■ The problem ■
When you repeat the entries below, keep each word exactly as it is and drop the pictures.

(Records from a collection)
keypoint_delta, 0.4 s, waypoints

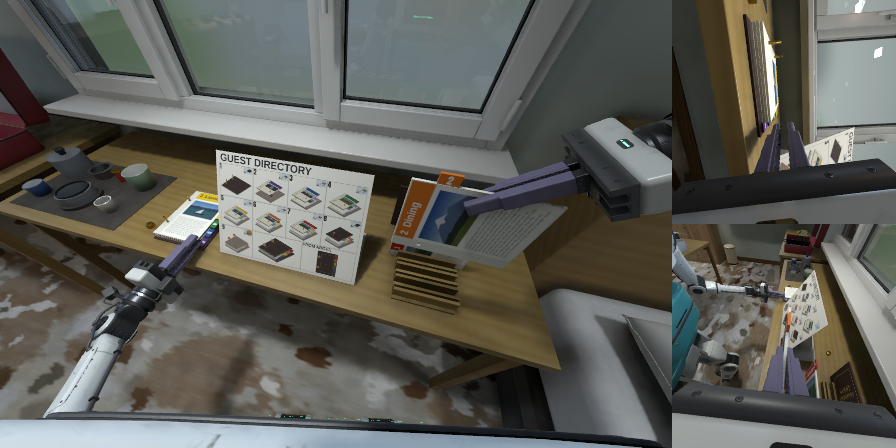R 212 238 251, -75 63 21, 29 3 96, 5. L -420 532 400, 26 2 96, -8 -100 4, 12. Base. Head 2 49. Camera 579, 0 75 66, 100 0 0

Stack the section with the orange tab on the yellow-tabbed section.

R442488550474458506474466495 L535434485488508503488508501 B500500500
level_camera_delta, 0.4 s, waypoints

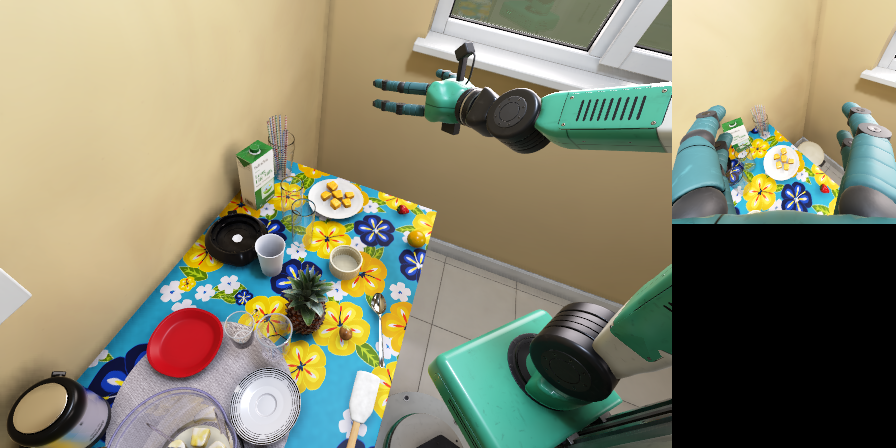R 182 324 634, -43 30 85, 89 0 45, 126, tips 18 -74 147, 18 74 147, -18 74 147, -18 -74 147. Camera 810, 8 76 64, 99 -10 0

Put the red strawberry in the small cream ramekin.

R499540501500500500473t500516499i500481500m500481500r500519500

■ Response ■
keypoint_delta, 0.4 s, waypoints

R 212 238 251, -75 63 21, 29 3 96, 5. L -420 532 400, 26 2 96, -8 -100 4, 12. Base. Head 2 49. Camera 579, 0 75 66, 100 0 0

Stack the section with the orange tab on the yellow-tabbed section.

R442488550474458506474466495 L535434485488508503488508501 B500500500
level_camera_delta, 0.4 s, waypoints

R 182 324 634, -43 30 85, 89 0 45, 126, tips 18 -74 147, 18 74 147, -18 74 147, -18 -74 147. Camera 810, 8 76 64, 99 -10 0

Put the red strawberry in the small cream ramekin.

R499540501500500500473t500516499i500481500m500481500r500519500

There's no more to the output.